Years ago, Harvard sociologist Stanley Lieberson wrote a delightful book, A Matter of Taste, in which he examined the dynamics behind the evolution of names in the U.S., along with changes in fashion -- hemlines, fedoras and such. A way to understand these changes, he noted, was to remember that people want to be different from one another, but not so different as to be considered odd. I wonder what he would make of the name Ke$ha, or Lady Gaga -- though perhaps they are simply masters of the form, pushing differentness as far as we'll allow it to go, but not to the ridiculous extreme of Prince years ago, who opted for a ridiculous little symbol utterly unsuited to critical enterprises like blogging.

Most people don't want to be all that different when it comes to a name, however, and so the data show movements of names like big ocean waves. Emma is replaced by Heather is replaced by Paige is replaced by Taylor, until we come back around to Emma. One of the most interesting things I recall from Lieberson's book was a chart showing the number of newborn boys named "Adolph" every year. Their parents were largely German immigrants, and before the 1930's, Adolph was a respectable enough name. Come U.S. entry into WWII, however, the Adolph trend line dropped faster than BP's stock price.

We tend to get the big stuff right when it comes to names, in other words. And people can't help it if they've been given a last name of Head, or Dick, or Putz. They certainly have it within their power, on the other hand, to think carefully about the first names they give their children. As with so much else in life, it's not enough to choose a name with noble thoughts, one must choose a name and imagine what a cabal of twelve year-old twits will do with it on the schoolyard. The average child does not have the wherewithal to muscle past a snicker-drawing name the way the makers of the iPad seem to be doing.
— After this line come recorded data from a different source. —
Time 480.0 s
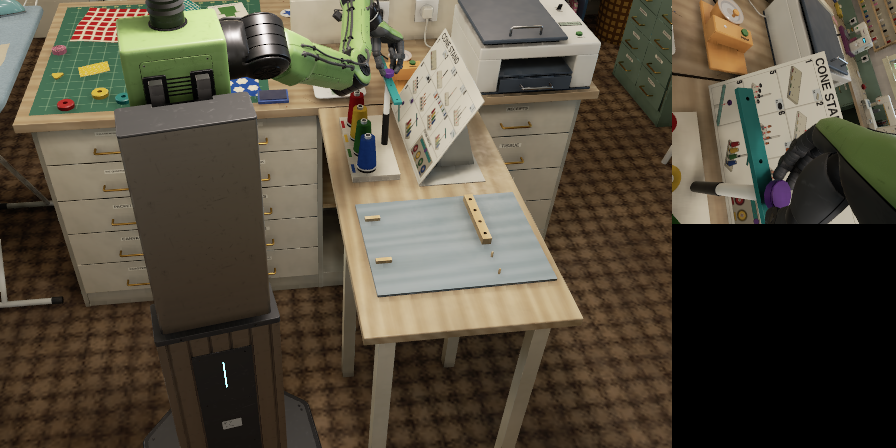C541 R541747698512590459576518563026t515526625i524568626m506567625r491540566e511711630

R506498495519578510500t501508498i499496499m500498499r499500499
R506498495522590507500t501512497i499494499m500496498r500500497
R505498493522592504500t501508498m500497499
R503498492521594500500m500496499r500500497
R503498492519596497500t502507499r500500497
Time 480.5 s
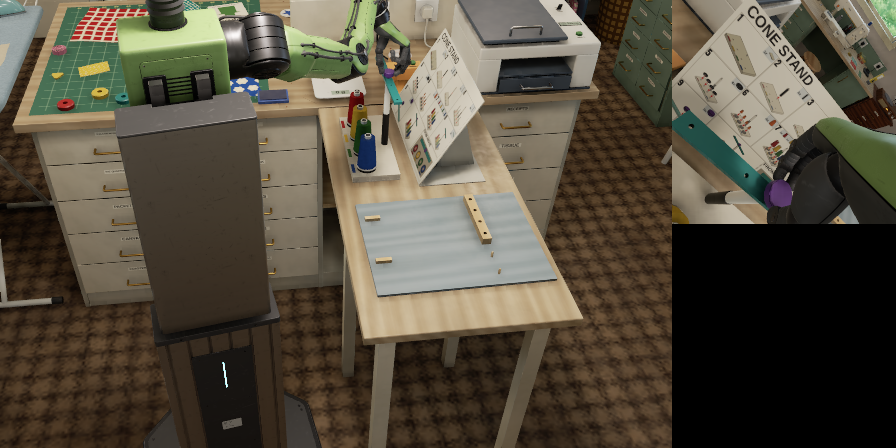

All of which makes me think of a job application I reviewed once, everything about which seemed to be in order except her email address. It combined a fruit with a lovey-dovey name that freshly in love people might use with one another when no one is listening. Something like peachybear. Or persimmonboo. I winced when I read it. And I couldn't help but think less of the candidate. So I'm wondering, to tag along on Fant's query about unfortunate names, whether any of you have had a similar encounter with an email address, or whether, to consider the other side, you have an email handle that you would never dream of using in a professional context, or -- if you are like one of my friends from college who militantly refused to cut his ponytail before doing job interviews with stuffy companies -- you proudly sally forth into the marketplace with a nutterbutter12 or a gigglemonkey323 or an oopsydaisy909 as your email moniker.